Anyway, I don't mean to keep going on about this, but thanks for writing. Good luck with the celexa.

 

Re: Meds, therapy & ever-present depression

Posted by Wayne R. on March 8, 1999, at 13:06:10

In reply to Re: Meds, therapy & ever-present depression , posted by Pat on March 8, 1999, at 12:54:41

My experience with meds working and then not working was often like a light switch. My experience with Celexa was very much like Prozac, Zoloft, Paxil, etc. It would kick in after a week or so and then last a week to a month. Then I would wake up one morning and know the bottom had dropped out. We would increase the dosage and one morning I would get up and the world was bright again. But now it would only last half as long until the bottom fell out. And on and on for years... For some there is a magic bullet and for others nothing seems to stick. See my postings about Naltrexone to see what finally changed my life. Hang in there... Wayne

 

Re: Meds, therapy & ever-present depression -- Pat

Posted by Shelley in Seattle on March 8, 1999, at 13:17:30

In reply to Re: Meds, therapy & ever-present depression , posted by Pat on March 8, 1999, at 12:54:41

>>Shelley- I identify so much with what you've written. I'm new to this website - I 've only been coming here about two weeks, I think. I just feel like I have no one to talk to that understands what I'm going through. Finding this website by accident was a godsend. Everyone here seems to know so much about depression and all the meds and terms, and I feel kind of stupid cause I don't know all this stuff, but I'm learning.

Well, Pat - don't feel bad! We are all learning as we go along :-)

>>I feel embarrassed that I'm seeing a psychiatrist. I feel like I should be able to get off all the drugs and just handle my life like everyone else.

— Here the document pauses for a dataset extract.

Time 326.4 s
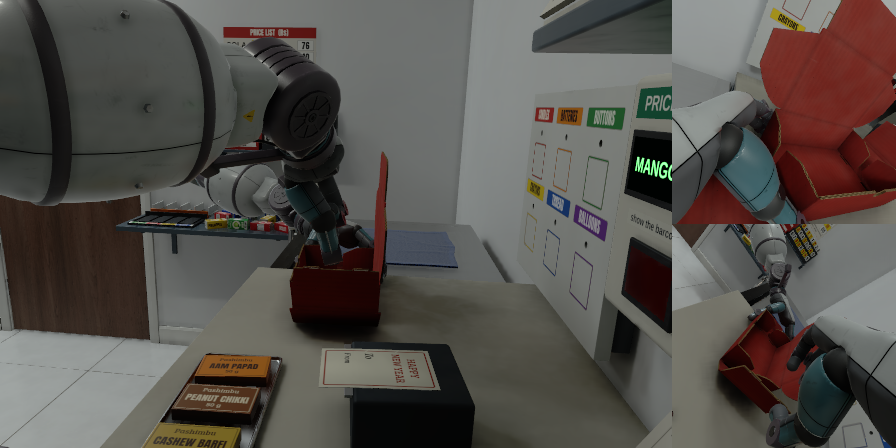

I don't think there is anything to be embarrassed about re: seeing a psychiatrist. I view it as going to a doctor and trying to get well, which we do for every other kind of thing that is bothering us. And by going, you are trying to help yourself to figure it out instead of just wallowing in it - that can be seen only as positive! And what about people who take heart medicine everyday, or insulin for diabetes? Depression (et al) is just as serious and life-threatening. So please don't sell short your efforts J

As for Celexa, I would recommend starting VERY slowly if you have had strong reactions to other SSRIs. I had a very strong reaction to Zoloft, but when I tried Celexa I started at 5 mg/day (that's one quarter of the pink pill! If you get a pill-cutter from the drug store, it is not hard to come up with four reasonably even pieces), I had almost no side effects. I slowly worked my way up to 20mg over about 2 weeks, and then worked up to 60mg (though you may not need to go that high!). It took a bit longer to get a full response that way, but for me it was worth it - I am a life-long insomniac and I had no sleep disturbance with Celexa (still don't even at 60mg, whereas Zoloft kept me up half the night), and any other side effects (like dry mouth) were mild enough to deal with. The sexual dysfunction-thing went away after nearly 2 months (totally went away!). So if you get Celexa tomorrow, my opinion is to start slow and hang in there with it if you can. Good luck, Pat - and let me know what happens!

 

Re: Meds, therapy & ever-present depression

Posted by Peter on March 9, 1999, at 20:39:34

In reply to Meds, therapy & ever-present depression , posted by Shelley in Seattle on March 8, 1999, at 12:21:25

Hey Shelley,

I totally understand where you are coming from. I endured 10+ years of therapy and got many insights but I was still depressed. My first experience of normaility (probably since age 3) was when I took Prozac. I found Prozac began to wear off after 2 years. For the last 3 years I have tried every medication under the sun and have had only some success. Currently on Zyprexa, Lithium and Celexa. I plan on upping dose of Celexa to 40 mg soon.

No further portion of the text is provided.